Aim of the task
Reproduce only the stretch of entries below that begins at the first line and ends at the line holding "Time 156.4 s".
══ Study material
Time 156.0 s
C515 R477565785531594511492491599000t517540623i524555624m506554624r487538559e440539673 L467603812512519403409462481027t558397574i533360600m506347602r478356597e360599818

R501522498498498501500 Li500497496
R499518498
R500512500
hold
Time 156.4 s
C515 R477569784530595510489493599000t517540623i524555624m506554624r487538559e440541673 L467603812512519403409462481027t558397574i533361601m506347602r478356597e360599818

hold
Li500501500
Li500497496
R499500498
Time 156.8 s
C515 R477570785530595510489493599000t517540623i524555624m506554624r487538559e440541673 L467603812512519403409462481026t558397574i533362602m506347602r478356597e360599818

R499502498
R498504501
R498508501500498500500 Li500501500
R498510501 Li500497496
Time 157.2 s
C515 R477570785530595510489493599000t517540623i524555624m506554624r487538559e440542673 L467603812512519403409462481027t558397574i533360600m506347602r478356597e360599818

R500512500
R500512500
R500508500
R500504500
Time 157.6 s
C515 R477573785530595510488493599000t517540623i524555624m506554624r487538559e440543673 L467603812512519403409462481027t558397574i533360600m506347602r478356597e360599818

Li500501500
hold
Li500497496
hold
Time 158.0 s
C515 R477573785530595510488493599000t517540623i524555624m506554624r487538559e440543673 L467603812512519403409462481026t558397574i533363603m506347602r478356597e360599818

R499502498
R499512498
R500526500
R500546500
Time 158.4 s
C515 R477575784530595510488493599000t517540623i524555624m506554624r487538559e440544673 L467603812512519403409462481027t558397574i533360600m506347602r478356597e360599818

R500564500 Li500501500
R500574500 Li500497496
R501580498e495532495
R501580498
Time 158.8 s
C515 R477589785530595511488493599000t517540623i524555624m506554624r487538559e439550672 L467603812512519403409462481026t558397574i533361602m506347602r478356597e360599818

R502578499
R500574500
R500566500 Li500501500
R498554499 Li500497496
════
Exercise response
Time 156.0 s
C515 R477565785531594511492491599000t517540623i524555624m506554624r487538559e440539673 L467603812512519403409462481027t558397574i533360600m506347602r478356597e360599818

R501522498498498501500 Li500497496
R499518498
R500512500
hold
Time 156.4 s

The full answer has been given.